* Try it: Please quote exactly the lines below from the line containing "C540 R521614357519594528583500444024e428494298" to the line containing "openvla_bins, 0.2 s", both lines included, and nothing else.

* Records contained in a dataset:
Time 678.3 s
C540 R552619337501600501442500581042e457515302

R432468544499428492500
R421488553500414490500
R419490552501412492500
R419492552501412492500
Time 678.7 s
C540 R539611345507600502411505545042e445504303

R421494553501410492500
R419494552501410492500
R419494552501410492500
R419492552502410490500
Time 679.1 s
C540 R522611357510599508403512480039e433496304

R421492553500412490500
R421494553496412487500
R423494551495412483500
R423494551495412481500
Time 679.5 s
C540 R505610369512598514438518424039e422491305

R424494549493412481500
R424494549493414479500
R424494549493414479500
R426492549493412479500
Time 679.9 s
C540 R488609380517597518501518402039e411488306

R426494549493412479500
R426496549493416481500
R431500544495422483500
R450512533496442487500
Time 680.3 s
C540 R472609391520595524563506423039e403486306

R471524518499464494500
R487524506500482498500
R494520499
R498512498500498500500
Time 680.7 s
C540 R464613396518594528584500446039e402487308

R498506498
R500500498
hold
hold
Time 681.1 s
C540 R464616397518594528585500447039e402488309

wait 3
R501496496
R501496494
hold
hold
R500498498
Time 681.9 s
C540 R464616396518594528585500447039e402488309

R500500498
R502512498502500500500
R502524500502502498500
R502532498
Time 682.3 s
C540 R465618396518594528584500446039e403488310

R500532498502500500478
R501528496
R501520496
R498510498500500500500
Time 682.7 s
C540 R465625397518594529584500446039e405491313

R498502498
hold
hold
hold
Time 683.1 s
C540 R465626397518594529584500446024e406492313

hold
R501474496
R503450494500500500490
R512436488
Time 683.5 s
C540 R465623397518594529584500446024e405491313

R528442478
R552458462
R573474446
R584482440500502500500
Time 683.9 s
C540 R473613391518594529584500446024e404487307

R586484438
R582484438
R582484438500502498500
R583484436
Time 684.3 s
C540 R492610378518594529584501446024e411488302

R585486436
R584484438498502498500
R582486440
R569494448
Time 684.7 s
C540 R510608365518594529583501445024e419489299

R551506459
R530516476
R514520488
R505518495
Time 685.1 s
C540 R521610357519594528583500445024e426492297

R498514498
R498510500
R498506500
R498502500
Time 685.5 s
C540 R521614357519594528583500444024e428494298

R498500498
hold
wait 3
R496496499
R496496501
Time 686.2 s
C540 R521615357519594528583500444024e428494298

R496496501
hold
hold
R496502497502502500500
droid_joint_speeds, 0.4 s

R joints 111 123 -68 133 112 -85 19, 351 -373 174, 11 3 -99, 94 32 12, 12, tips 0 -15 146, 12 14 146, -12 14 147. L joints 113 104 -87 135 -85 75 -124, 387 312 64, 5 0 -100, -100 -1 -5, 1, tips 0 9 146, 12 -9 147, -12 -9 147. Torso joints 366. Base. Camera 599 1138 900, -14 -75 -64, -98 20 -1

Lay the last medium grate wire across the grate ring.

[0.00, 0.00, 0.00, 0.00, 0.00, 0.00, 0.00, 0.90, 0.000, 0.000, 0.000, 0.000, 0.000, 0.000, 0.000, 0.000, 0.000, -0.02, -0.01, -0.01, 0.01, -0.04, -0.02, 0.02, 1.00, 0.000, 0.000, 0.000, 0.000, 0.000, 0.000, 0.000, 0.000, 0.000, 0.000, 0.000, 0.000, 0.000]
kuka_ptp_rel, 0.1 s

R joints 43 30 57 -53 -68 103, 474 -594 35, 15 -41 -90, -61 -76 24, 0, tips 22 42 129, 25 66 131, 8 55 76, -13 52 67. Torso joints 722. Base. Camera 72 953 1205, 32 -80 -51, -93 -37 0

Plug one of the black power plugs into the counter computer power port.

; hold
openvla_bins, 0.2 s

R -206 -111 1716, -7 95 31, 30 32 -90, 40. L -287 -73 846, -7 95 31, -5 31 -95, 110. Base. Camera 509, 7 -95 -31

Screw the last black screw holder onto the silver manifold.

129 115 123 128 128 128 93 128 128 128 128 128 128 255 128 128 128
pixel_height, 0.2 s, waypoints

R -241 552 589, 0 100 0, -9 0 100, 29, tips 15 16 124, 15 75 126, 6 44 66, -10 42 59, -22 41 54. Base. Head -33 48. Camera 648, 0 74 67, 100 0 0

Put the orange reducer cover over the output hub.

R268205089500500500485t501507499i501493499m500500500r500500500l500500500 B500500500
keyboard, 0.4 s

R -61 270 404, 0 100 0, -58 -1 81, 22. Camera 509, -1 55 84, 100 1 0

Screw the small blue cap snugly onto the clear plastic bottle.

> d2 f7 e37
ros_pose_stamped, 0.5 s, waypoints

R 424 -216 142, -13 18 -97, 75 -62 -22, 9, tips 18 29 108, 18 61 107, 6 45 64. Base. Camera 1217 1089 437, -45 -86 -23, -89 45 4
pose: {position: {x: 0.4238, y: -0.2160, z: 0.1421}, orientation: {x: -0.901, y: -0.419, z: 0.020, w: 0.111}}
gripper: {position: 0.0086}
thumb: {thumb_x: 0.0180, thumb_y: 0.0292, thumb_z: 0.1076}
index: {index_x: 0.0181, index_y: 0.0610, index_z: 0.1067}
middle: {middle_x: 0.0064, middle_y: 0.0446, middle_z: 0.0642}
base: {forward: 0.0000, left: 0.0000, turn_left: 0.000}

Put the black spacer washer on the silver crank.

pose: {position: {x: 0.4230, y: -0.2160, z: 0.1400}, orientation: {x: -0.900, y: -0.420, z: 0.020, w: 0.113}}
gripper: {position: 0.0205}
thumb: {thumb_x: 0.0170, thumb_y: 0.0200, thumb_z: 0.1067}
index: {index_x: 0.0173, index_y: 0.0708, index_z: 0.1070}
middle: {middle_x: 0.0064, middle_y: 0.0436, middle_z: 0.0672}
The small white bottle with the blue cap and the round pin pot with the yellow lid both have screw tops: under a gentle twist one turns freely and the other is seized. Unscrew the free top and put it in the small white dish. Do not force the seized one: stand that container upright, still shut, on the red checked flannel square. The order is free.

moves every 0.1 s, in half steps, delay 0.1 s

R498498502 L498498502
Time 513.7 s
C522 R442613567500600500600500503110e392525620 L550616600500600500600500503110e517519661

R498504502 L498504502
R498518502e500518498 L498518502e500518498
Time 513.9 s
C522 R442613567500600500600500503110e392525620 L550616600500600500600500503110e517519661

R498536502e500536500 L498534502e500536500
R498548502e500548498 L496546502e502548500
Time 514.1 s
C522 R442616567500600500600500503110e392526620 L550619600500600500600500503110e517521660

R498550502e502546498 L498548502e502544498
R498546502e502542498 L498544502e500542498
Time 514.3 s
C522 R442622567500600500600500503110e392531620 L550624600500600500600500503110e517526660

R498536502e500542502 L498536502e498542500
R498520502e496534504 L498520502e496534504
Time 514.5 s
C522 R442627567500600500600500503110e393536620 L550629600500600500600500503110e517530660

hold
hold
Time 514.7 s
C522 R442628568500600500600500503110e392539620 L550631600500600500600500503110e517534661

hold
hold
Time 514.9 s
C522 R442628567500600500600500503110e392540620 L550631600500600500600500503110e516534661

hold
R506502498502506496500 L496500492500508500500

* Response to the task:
C540 R521614357519594528583500444024e428494298

R498500498
hold
wait 3
R496496499
R496496501
Time 686.2 s
C540 R521615357519594528583500444024e428494298

R496496501
hold
hold
R496502497502502500500
droid_joint_speeds, 0.4 s

R joints 111 123 -68 133 112 -85 19, 351 -373 174, 11 3 -99, 94 32 12, 12, tips 0 -15 146, 12 14 146, -12 14 147. L joints 113 104 -87 135 -85 75 -124, 387 312 64, 5 0 -100, -100 -1 -5, 1, tips 0 9 146, 12 -9 147, -12 -9 147. Torso joints 366. Base. Camera 599 1138 900, -14 -75 -64, -98 20 -1

Lay the last medium grate wire across the grate ring.

[0.00, 0.00, 0.00, 0.00, 0.00, 0.00, 0.00, 0.90, 0.000, 0.000, 0.000, 0.000, 0.000, 0.000, 0.000, 0.000, 0.000, -0.02, -0.01, -0.01, 0.01, -0.04, -0.02, 0.02, 1.00, 0.000, 0.000, 0.000, 0.000, 0.000, 0.000, 0.000, 0.000, 0.000, 0.000, 0.000, 0.000, 0.000]
kuka_ptp_rel, 0.1 s

R joints 43 30 57 -53 -68 103, 474 -594 35, 15 -41 -90, -61 -76 24, 0, tips 22 42 129, 25 66 131, 8 55 76, -13 52 67. Torso joints 722. Base. Camera 72 953 1205, 32 -80 -51, -93 -37 0

Plug one of the black power plugs into the counter computer power port.

; hold
openvla_bins, 0.2 s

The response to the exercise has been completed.